Departments of Ophthalmology and Physiology & Biophysics

University of California, Irvine

Irvine, California

BASIC RESEARCH PROJECT

Understanding how the G90D and G90V rhodopsin mutations cause blindness

Research Interests

Vision begins in photoreceptor cells with the activation by light of the visual pigment, rhodopsin. The exquisite sensitivity of our rod photoreceptors that enables us to see in dim to moderately bright light requires that rhodopsin is extremely stable and does not activate the rods in the absence of light. Recently, two mutations in rhodopsin have been identified that appear to compromise its stability: Glycine 90 to Aspartate (G90D) reported to cause congenital stationary night blindness (CSNB), and Glycine 90 to Valine (G90V) found in patients with retinitis pigmentosa (RP). Structural and biochemical in vitro studies have suggested that the G90D/G90V mutations cause lower stability of both chromophore-bound and chromophore-free rhodopsin. However, previous studies with transgenic animal models have yielded conflicting results about the form of rhodopsin responsible for its abnormally high activity. Thus, despite decades of research, the molecular mechanism by which these mutations cause abnormal photoreceptor function and degeneration remains a subject of debate. and, as a result, effective treatments for people carrying these mutations are not available.

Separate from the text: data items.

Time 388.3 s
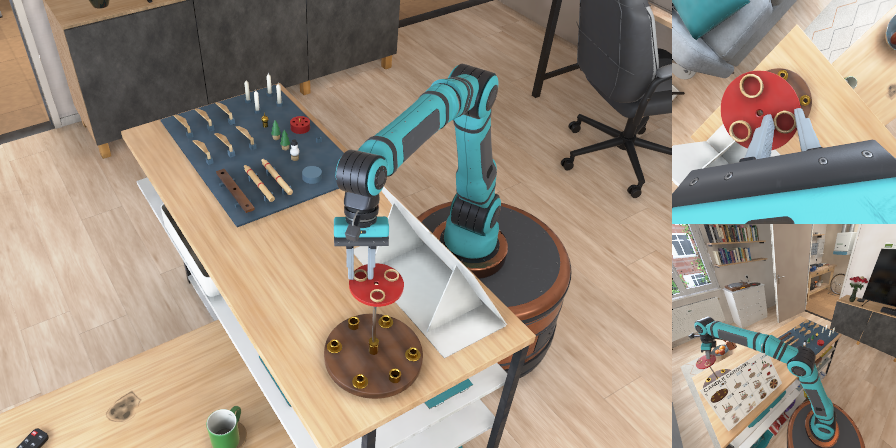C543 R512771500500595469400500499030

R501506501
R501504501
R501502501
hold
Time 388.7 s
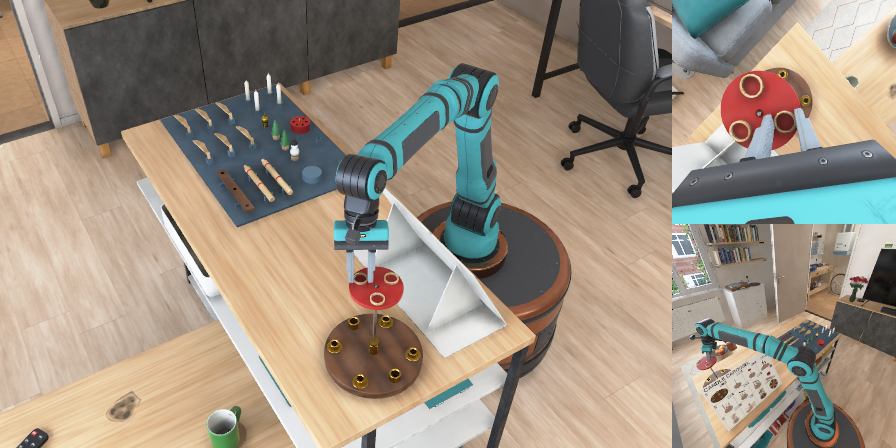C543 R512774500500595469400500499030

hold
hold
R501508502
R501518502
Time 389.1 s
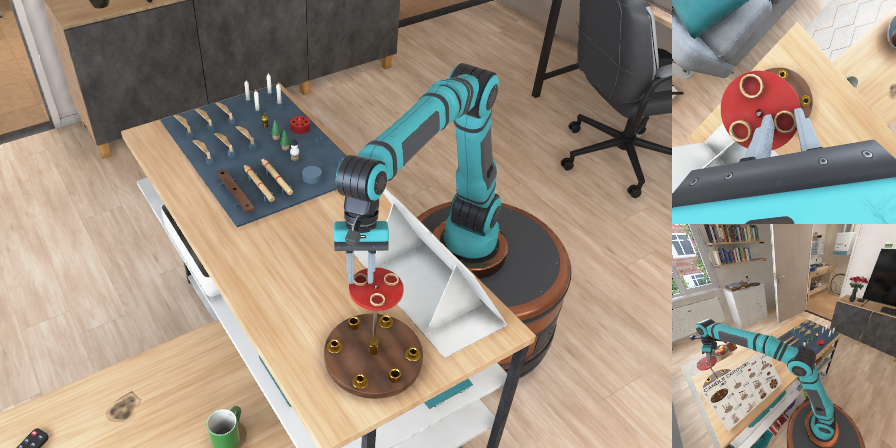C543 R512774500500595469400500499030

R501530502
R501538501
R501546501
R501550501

Ultimately, Dr. Kefalov’s goal is to develop effective treatments targeted specifically towards patients carrying each of these two mutations and test their efficacy in human clinical studies.

Plans for 2023

The purpose of the project is to identify the molecular mechanism by which these mutations cause abnormal photoreceptor function and degeneration as a first step in developing effective treatments for people carrying these mutations.

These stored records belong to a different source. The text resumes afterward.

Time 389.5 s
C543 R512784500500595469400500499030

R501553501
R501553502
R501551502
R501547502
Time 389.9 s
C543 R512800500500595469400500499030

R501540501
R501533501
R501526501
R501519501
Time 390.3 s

Dr. Kefalov’s laboratory has now completed the quantification of the physiological and morphological characterization of G90D and G90V mice as proposed and have obtained additional molecular data. In 2023, they plan to extend these findings and begin addressing the mechanism by which these mutations lead to blindness and possible retinal degeneration.

Specific Aims:

Aim 1. To investigate the disease mechanism of the G90D/G90V rhodopsin mutations by evaluating whether exogenous chromophore is able to restore normal rod function.

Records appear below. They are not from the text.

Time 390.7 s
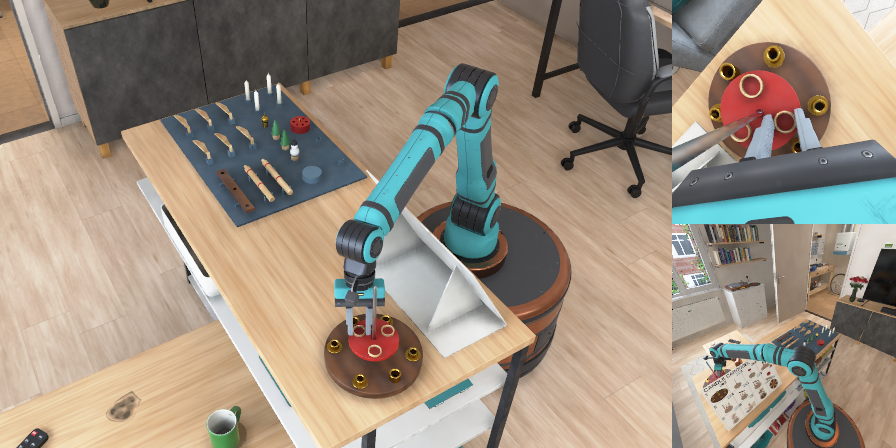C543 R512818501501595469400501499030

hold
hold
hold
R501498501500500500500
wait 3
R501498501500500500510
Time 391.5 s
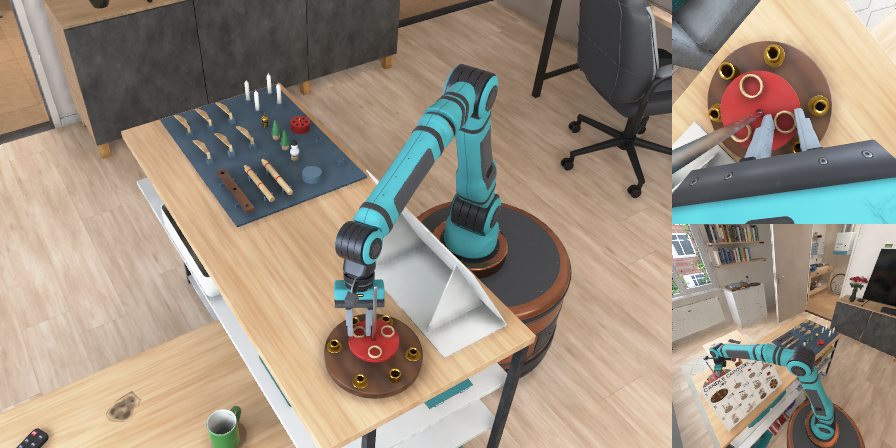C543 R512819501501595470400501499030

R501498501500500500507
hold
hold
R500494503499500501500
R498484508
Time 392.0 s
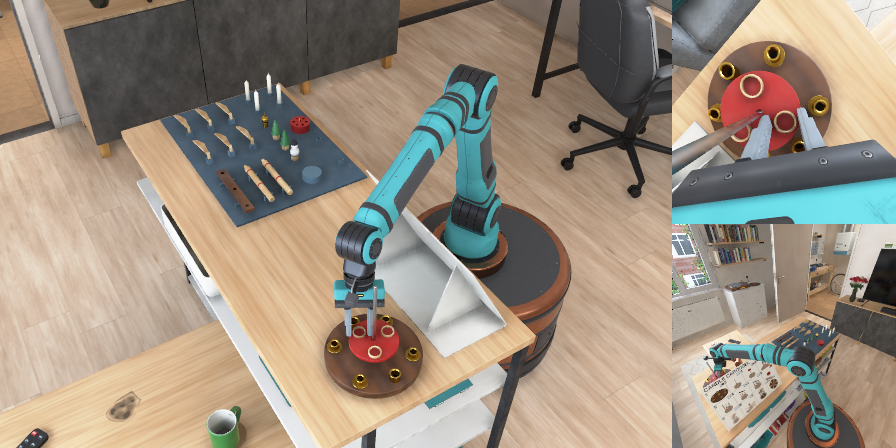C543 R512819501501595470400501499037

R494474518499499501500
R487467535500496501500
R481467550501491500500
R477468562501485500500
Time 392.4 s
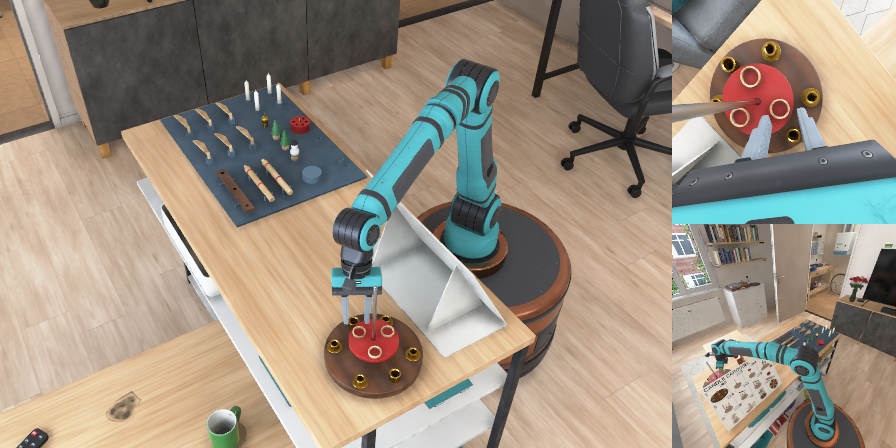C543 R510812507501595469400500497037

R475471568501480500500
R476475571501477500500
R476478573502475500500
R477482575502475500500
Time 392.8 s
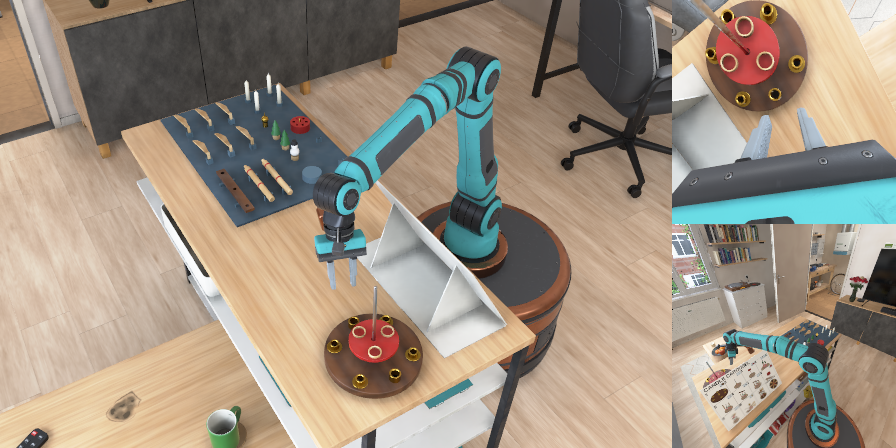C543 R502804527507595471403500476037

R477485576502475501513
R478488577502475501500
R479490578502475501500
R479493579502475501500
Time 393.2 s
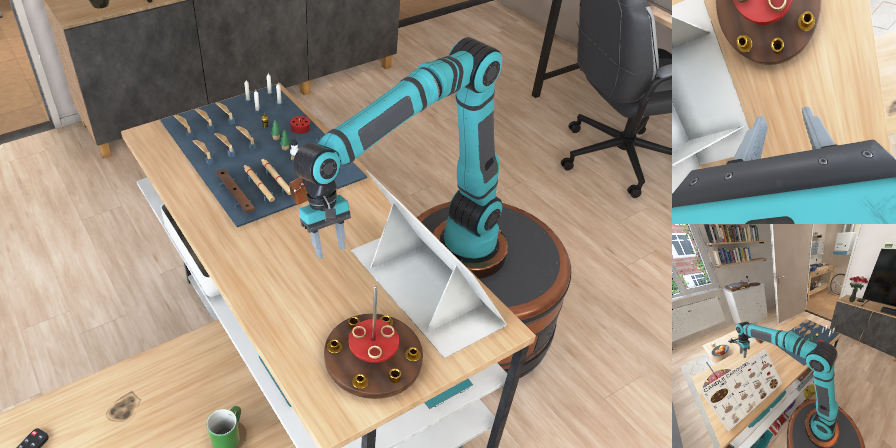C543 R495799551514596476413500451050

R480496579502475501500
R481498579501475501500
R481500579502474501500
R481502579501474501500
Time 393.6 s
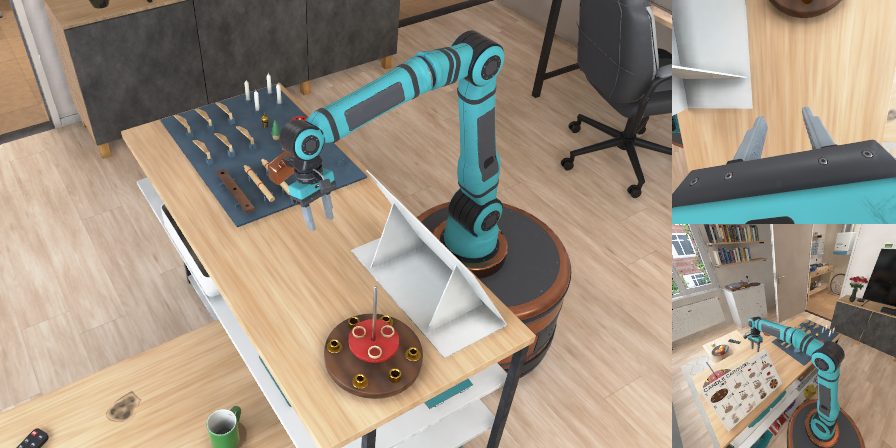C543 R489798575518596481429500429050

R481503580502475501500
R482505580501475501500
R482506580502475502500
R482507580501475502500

Aim 2. To determine the effect of the G90D and G90V mutations on chromophore binding to rhodopsin by measuring rod dark adaptation.

Progress in 2022

Throughout 2022, Dr. Kefalov expanded his studies on G90D/G90V rhodopsins over the past year by performing microspectrophotometry and biochemistry experiments that were not part of the proposed research plan but provided significant insight into their properties. First, in collaboration with Dr. Clint Makino from Boston University, he measured absorption spectra of rod outer segments from patches of freshly dissected mouse retinas to capture the time course of production and decay of metarhodopsin III (Meta III) after photobleaching (shown). Dr. Kefalov observed normal production and decay of Meta III in wild type (WT) rods. In striking contrast, photobleached mutant rhodopsins decay was monophasic. Second, in collaboration with Dr. Pere Garriga from Universitat Politecnica de Catalunya, Spain, Dr. Kefalov’s team found that the chemical stability of both mutants is dramatically reduced compared to WT. Curiously, we also found normal WT-like thermal stability of G90D but 50-fold lower thermal stability of G90V rhodopsin (not shown).

Progress in 2021

Dr. Kefalov relocated his lab from Washington University in St. Louis to the University of California, Irvine in June 2021. Nevertheless, he made significant progress in analyzing the structure and function of the photoreceptors in G90D and G90V mutant mice. Using electroretinography, his team found that both G90D and G90V rhodopsin mutations cause suppressed scotopic light responses in 4 months-old mice (shown). The rod-driven responses from younger 2 months-old mutant animals were similarly reduced (not shown), suggesting that this functional deficit is not caused by progressive retinal degeneration but rather by abnormal mutant opsin stability. Indeed, retina morphology in 4 months-old mutant animals appeared normal (not shown). These findings demonstrate the feasibility of our approach and, encouragingly, are consistent with the human phenotype associated with the G90D and G90V mutations.